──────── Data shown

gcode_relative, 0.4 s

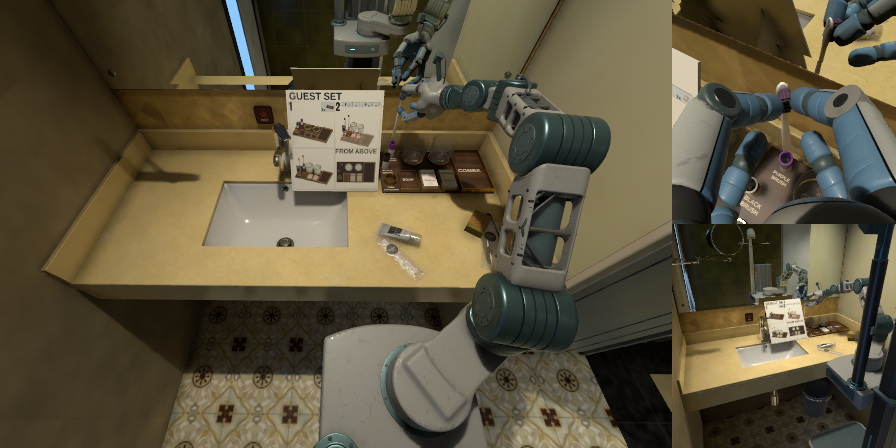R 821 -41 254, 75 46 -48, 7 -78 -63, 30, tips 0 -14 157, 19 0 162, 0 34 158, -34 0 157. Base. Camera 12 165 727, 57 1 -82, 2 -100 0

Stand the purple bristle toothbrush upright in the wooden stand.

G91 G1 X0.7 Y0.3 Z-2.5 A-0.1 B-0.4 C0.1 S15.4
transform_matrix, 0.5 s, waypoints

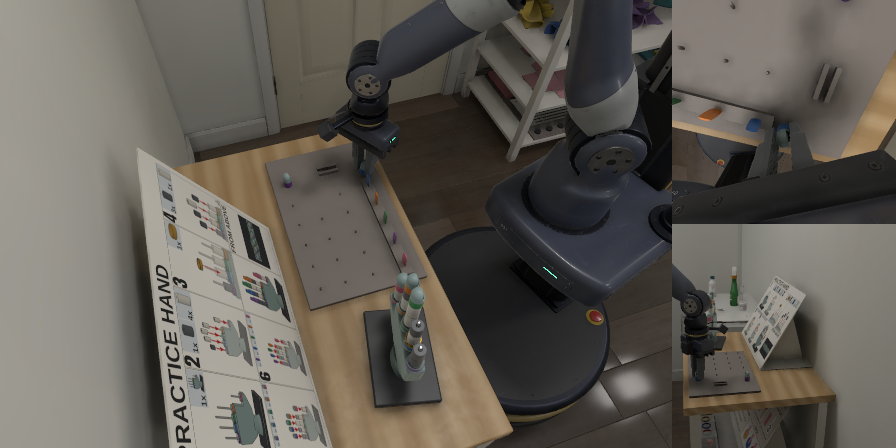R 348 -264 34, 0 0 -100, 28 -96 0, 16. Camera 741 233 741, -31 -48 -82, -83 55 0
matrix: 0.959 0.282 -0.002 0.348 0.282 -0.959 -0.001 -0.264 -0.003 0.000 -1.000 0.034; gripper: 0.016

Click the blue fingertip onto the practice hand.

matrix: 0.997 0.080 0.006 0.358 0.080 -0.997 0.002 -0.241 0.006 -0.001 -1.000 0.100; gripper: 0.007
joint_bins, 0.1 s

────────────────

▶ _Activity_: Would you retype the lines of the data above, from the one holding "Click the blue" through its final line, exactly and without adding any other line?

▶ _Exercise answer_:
Click the blue fingertip onto the practice hand.

matrix: 0.997 0.080 0.006 0.358 0.080 -0.997 0.002 -0.241 0.006 -0.001 -1.000 0.100; gripper: 0.007
joint_bins, 0.1 s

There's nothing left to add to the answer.